Improving robot learning through visual forecasting

Farming is an essential part of Minnesota’s economy, and the University of Minnesota has a long tradition of providing farmers with state-of-the-art technologies to increase productivity.

However, one area that has lagged is the use of fully autonomous robots that can solve their tasks in conjunction with humans. This absence of autonomous robots in our lives can be attributed to several factors, namely: the difficulties of perception algorithms to operate robustly in uncontrolled and “busy” environments; the necessity of robust sensing, control, and motion planning protocols for safe operation as robots move around other machinery, animals, and humans; and inefficient learning behavior making it hard to learn robot behaviors solely through interactions with the environment.

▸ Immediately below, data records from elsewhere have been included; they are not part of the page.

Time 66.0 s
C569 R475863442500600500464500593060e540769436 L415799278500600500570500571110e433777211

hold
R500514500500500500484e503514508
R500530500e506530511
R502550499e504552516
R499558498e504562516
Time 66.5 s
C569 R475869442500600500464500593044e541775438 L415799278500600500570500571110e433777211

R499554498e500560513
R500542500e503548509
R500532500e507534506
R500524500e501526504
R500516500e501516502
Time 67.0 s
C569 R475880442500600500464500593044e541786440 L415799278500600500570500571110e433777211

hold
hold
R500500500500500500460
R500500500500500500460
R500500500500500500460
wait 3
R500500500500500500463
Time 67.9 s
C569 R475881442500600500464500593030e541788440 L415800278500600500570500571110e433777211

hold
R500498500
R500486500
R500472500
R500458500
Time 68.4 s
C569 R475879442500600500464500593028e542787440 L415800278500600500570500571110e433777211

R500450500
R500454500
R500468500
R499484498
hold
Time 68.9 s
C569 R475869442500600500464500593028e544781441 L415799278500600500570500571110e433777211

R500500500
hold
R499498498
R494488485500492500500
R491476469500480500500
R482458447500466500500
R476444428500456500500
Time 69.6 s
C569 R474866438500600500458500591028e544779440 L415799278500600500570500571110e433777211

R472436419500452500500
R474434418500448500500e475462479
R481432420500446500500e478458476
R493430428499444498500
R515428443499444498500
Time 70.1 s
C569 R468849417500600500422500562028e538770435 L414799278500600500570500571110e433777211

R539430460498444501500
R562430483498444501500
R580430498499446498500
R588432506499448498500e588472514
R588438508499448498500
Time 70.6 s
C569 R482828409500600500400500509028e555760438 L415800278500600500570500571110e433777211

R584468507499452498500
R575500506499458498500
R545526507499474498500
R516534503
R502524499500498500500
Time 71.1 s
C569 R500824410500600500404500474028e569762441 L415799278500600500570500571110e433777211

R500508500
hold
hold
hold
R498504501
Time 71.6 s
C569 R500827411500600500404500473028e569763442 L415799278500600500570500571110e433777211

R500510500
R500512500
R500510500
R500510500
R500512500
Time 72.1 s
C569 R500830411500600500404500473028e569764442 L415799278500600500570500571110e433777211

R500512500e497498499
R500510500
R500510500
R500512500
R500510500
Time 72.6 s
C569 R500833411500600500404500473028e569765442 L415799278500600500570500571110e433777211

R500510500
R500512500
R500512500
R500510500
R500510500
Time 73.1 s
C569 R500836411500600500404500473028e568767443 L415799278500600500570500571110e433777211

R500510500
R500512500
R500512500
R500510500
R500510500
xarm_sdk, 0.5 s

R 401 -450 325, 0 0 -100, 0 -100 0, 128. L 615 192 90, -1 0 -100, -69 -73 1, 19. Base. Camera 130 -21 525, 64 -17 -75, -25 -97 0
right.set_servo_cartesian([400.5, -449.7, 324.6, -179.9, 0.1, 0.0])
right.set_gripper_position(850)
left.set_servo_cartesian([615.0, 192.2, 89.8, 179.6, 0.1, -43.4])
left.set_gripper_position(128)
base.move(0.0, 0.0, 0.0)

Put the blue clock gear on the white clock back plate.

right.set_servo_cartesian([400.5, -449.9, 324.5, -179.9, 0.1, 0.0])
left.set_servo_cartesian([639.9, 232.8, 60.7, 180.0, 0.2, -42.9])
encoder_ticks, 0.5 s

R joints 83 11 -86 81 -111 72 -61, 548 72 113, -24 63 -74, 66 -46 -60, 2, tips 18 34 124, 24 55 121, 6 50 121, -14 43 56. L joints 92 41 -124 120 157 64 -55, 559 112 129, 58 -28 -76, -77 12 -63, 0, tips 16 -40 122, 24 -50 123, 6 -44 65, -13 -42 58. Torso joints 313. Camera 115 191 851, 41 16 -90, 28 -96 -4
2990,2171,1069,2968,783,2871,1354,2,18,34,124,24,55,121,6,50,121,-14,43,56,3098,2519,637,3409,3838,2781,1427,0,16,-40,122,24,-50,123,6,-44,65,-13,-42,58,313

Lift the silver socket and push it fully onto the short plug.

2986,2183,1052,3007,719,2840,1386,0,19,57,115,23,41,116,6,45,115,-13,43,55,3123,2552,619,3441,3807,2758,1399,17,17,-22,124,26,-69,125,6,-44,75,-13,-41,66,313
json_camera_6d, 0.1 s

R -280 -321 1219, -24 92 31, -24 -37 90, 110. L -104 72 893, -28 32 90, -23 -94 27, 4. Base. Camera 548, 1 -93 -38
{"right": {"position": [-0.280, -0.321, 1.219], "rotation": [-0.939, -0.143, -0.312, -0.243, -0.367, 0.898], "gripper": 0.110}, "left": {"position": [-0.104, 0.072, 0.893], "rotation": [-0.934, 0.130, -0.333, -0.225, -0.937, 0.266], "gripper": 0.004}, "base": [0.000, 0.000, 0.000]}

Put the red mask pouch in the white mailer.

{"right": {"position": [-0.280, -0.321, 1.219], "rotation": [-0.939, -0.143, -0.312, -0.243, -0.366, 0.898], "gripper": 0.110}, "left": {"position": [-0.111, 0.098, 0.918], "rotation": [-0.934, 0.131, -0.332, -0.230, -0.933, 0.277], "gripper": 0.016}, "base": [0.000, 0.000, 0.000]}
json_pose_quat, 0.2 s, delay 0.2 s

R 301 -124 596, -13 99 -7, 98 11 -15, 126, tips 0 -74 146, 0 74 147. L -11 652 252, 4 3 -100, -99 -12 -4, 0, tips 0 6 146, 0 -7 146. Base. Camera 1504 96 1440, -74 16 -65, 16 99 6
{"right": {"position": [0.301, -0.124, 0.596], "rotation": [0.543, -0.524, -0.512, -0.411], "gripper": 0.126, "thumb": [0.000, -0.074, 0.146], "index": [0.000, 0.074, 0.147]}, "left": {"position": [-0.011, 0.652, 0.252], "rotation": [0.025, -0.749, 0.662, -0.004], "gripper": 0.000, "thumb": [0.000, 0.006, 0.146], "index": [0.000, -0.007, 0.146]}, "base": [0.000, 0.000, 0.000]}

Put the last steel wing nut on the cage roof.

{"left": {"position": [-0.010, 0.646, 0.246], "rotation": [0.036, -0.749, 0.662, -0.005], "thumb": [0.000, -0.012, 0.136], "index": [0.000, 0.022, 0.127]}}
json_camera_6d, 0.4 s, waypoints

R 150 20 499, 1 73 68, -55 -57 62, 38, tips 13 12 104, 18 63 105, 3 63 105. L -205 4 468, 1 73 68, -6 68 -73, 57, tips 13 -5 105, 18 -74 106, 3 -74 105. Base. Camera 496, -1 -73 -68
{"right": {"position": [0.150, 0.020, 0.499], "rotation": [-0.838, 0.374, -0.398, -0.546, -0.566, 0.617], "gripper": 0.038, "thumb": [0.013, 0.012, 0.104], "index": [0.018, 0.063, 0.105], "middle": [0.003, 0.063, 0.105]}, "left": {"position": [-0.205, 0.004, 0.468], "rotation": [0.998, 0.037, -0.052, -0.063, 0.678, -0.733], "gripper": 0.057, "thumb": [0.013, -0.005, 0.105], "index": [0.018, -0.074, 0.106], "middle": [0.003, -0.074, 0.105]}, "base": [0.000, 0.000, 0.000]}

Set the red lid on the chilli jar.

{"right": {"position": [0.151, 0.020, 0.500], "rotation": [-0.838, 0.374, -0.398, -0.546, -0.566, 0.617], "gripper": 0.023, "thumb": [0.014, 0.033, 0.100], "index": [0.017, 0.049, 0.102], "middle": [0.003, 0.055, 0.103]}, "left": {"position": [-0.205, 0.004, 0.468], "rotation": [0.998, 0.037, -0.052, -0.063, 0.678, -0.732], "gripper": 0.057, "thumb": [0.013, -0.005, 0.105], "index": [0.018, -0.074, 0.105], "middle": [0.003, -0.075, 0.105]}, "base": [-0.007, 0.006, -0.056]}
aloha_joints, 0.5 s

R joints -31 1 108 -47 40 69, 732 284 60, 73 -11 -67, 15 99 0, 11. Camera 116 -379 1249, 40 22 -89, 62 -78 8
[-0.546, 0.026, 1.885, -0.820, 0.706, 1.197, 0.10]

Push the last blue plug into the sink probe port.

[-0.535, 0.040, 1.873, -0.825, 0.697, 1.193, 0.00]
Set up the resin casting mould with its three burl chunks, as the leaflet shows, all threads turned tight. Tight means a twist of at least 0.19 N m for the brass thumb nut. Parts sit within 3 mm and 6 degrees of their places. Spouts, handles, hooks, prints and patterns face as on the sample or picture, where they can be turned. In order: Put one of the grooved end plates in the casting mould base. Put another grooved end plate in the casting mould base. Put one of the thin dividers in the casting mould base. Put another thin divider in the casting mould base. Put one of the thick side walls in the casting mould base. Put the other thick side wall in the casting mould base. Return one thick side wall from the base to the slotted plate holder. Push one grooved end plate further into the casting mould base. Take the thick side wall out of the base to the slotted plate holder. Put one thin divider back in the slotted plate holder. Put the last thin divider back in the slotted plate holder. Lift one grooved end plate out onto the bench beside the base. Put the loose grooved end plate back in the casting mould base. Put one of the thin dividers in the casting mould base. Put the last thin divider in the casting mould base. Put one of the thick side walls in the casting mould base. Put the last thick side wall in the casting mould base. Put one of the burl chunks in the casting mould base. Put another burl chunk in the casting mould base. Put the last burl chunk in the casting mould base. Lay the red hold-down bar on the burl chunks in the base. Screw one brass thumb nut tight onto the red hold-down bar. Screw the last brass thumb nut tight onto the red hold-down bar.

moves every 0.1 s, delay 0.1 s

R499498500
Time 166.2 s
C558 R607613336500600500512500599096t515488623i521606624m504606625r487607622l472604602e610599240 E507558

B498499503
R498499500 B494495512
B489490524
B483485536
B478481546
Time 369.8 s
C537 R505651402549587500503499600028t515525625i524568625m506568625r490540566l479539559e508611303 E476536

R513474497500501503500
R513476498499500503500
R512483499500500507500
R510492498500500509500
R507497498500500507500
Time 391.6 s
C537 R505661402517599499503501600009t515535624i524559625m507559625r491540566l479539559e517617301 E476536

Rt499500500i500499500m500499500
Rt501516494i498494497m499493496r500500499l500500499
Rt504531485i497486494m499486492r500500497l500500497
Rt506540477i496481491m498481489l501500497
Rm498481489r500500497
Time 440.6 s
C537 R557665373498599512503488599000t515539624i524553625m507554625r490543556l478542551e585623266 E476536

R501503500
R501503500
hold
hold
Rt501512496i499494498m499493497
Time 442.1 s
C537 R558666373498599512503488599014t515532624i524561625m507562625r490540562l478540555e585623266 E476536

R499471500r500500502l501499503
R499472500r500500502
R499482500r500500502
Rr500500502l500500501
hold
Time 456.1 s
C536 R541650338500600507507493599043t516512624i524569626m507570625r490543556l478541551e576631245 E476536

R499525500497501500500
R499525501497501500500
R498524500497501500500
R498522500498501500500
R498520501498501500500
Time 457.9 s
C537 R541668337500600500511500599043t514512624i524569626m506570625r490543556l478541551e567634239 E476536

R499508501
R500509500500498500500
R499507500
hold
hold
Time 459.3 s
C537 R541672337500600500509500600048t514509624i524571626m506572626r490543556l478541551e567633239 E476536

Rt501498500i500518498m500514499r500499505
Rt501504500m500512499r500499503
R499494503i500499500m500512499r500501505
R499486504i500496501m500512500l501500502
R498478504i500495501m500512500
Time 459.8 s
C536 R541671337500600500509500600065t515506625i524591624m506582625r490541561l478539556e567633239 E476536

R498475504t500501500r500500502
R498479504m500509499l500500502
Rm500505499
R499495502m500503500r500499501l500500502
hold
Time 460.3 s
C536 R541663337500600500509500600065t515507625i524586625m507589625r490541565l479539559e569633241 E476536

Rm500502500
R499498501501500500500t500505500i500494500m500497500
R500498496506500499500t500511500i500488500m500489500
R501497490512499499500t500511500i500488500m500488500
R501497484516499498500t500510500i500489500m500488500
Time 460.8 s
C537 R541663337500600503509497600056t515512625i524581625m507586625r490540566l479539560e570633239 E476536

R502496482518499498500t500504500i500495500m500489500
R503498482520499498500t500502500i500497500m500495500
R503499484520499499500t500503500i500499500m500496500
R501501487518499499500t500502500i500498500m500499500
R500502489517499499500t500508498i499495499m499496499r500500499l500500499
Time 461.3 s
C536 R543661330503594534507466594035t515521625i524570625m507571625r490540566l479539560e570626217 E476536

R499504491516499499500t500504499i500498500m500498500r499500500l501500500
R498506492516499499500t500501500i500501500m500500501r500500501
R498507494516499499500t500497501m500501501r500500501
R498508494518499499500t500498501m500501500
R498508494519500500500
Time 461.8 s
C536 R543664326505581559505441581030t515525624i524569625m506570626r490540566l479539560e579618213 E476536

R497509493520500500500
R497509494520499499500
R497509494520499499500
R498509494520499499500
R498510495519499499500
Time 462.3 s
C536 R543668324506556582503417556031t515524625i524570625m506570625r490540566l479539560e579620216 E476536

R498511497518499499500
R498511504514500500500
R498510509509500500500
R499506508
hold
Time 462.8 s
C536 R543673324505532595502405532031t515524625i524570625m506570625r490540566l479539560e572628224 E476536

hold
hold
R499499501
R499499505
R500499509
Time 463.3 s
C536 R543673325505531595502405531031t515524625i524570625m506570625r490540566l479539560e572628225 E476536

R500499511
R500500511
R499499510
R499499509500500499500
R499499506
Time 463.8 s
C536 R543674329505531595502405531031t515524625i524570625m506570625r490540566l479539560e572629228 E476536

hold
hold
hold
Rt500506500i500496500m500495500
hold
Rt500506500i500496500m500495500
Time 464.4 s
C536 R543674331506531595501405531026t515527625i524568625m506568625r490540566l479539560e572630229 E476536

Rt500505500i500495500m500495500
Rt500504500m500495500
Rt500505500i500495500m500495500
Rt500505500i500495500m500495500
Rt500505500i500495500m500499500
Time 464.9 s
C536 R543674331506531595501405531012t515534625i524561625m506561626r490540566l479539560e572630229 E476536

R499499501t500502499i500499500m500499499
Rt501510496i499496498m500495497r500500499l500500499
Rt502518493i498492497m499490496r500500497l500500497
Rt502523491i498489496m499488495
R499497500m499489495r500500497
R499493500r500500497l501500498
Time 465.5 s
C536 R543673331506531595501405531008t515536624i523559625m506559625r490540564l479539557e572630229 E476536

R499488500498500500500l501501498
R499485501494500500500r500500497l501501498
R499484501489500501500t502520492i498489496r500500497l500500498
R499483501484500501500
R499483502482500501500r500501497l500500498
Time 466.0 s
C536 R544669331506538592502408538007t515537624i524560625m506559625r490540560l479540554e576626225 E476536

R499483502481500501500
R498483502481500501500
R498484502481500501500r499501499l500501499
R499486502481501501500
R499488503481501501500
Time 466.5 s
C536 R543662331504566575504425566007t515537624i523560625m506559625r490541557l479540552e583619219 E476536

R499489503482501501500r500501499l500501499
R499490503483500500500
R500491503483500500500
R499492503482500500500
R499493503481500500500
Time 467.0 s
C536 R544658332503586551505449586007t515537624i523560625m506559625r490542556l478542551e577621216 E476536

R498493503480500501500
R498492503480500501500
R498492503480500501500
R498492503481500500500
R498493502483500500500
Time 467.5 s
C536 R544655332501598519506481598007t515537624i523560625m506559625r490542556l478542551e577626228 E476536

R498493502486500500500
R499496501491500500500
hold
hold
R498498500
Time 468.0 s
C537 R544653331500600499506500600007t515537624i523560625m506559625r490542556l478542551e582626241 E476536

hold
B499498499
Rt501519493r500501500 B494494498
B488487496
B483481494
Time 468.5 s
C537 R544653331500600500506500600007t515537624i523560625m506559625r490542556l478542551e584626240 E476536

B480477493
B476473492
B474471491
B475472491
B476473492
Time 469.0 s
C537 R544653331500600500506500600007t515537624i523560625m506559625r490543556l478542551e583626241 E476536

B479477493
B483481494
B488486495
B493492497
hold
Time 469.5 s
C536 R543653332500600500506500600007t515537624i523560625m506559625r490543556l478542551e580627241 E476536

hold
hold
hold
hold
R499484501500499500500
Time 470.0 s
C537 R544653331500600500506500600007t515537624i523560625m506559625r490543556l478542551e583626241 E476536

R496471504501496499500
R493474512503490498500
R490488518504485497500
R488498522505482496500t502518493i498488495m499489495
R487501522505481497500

CS&E Ph.D. student Nicolai Haeni, who was a 2019-20 UMII MnDRIVE PhD Graduate Assistant, studied two problems related to this topic: novel view synthesis (NVS) and robotic grasping of soft objects.

  • NVS is the ability to generate unseen or occluded parts of an object from a single camera view. In the future, this could potentially allow a robot to predict a dangerous situation before it happens. This project presented continuous object representation networks (CORN), a conditional architecture that encodes an input image’s geometry and appearance and maps it to a 3D consistent scene representation. Using this 3D representation, the model can render desired novel views from a single input image.
  • Learning object manipulation is a critical skill for robots to interact with their environment. While rigid object manipulation has been studied extensively, non-rigid objects present a greater challenge. This project presented the task of peeling Velcro as a possible application of robotic manipulation of non-rigid objects. The developed model used only tactile sensor inputs for effective Velcro peeling.

Haeni, who works with professor Volkan Isler in the Robotic Sensor Networks Lab, used the Minnesota Supercomputing Institute extensively for this research. He participated in the 2021 MSI Research Exhibition in April 2021, presenting a poster related to this project called Continuous Object Representation Networks: Novel View Synthesis Without Target View Supervision (authors: Nicolai Haeni, Selim Engin, Jun-Jee Chao, Volkan Isler).